00:00
So, moving on now we're
going to discuss a little bit
about acid-base disorders and I'm coming to
this really because of respiratory acidosis
and type II respiratory failure. One of the
major reasons why we do blood gases is not
just to measure the PO2 and the PaCO2 but
is actually to assess the acid-base balance
of the patient. And if you have lung problems,
there are two issues, you may have respiratory
acidosis and that is a situation that occurs
because when you underventilate the lung and
you're not able to get rid of the carbon dioxide
present in your blood, and that will lead
to a low pH, a high PaCO2., and as it becomes
compensated, as the body adjusts to the fact
that it is unable to get rid of the carbon
dioxide, then you will end up with the buffers
that compensate the acidosis, increasing and
we can see that in the blood gases by a high
bicarbonate level and by positive base excess.

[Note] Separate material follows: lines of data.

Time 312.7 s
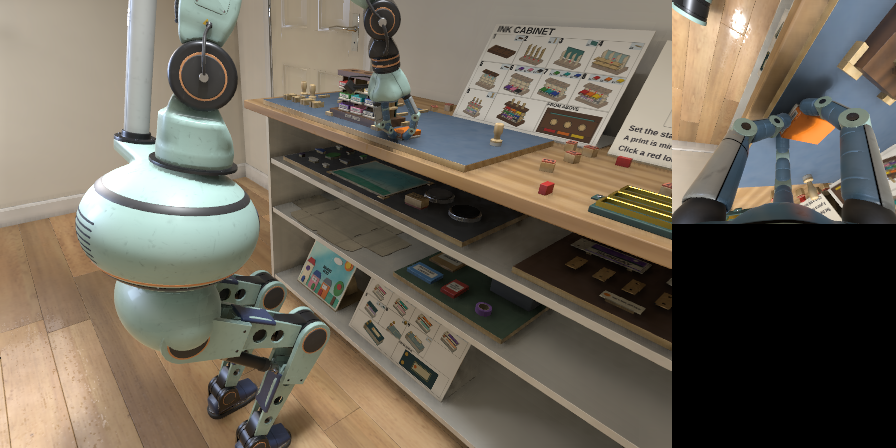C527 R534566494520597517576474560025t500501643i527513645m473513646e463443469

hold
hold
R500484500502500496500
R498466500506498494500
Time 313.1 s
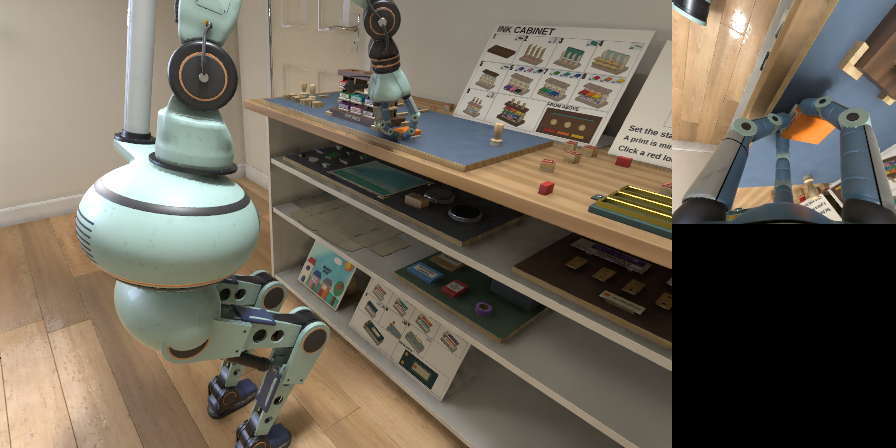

The other respiratory problem that you get
with acid-base balance is respiratory alkalosis,
that is a problem of hyperventilation, you
breathing fast, and that blows off your carbon
dioxide and causes a respiratory alkalosis.
01:10
It is not a major problem, but it is one of
the reasons why you will feel fainting if
you breathe fast. And in fact, actually we often
create a little bit of respiratory alkalosis
in our patients when we're examining them because
we ask them to take deep breaths when we're
listening to their lungs. If they begin to
feel dizzy, that's reflecting a little bit
of respiratory alkalosis. I'm not going to discuss
metabolic acidosis
or metabolic alkalosis, I think the important
one there is in fact the metabolic acidosis
and we actually do see that in lung disease
but that's a consequence of the severe lung
disease causing hypoxia or if you have pneumonia,
septic shock, and that leading to metabolic
acidosis as the oxygen delivery to the muscles
and peripheral tissues is impaired.
01:54
So, type II respiratory failure. We've mentioned
type I, that's hypoxia with normal carbon
dioxide, type II is respiratory failure associated
with raised carbon dioxide. So it's defined
as a high carbon dioxide, greater than 6,
and, as I've just mentioned in the previous
slide the higher the CO2, the more likely
you are to have acidosis. Now that can be
compensated. So for example, you may get somebody
with an acute asthma attack, who is normally
has got a normal PCO2, comes in to a hospital
with a severe asthma attack, the CO2 is rising
because they've almost got status ashtmaticus
and may need ventilation. So they have a CO2
of 6, they will be quite acidotic because
it's an acute event and compensation has not
had time to occur. Now, in contrast, patients
with COPD who may have a degree of type II
respiratory failure chronically, they come
into hospital, they can have a CO2 of 10,
12 even higher than that, and that pH may
still be considerably higher than the patient
presenting with acute asthma and a CO2 of
only 7 and that's because of compensation.
03:08
And in that situation the COPD patients with
a bicarbonate of 35, approaching 40 perhaps.
03:16
The big problem with type II respiratory failure
is that oxygen can be dangerous and we see
this repeatedly in patients presenting with
COPD with an acute exacerbation, who have
been given a high flow oxygen on the way into
hospital. And that high flow oxygen unfortunately
leads to an increase in the respiratory acidosis.
The mechanism of that is that if you have
type II respiratory failure, your ventilatory
drive is actually taken over by the low oxygen
level in your blood, so having a low oxygen
keeps the ventilator drive going when you
have type II respiratory failure. And if you
give the patient too much oxygen and it comes
up too high, you lose that ventilatory drive.
The hypoxic drive for breathing is lost, and
as a consequence you actually create a situation
with a hypoventilation, the underventilation
of the lungs, becomes more of a problem. As
a consequence of that, the PCO2 will, PaCO2
will rise, and the pH will fall, and the respiratory
acidosis will worsen.
04:24
So the underlying principle for the treatment
of type II respiratory failure is to give
them controlled oxygen supplementation, but
aiming for a lower saturation than you would
normally in somebody with type I respiratory
failure.
04:37
A sort of safe PO2
of around 8 kPa where the risk of hypoxia
causing a cardiac respiratory arrest is much
lower than it would be, but still the POa2
is not in the normal range. And you do that
by giving the patient a controlled oxygen.
04:56
Importantly if patients are
receiving oxygen and they have type II respiratory
failure, you need to monitor what's happening
to the carbon dioxide level in the blood.
05:06
And to do that you have to repeat the blood
gases and that will tell you whether the oxygen
therapy is causing a rise in the CO2 and a fall
in the pH and therefore it needs to be titrated
downwards to a lower concentration of oxygen.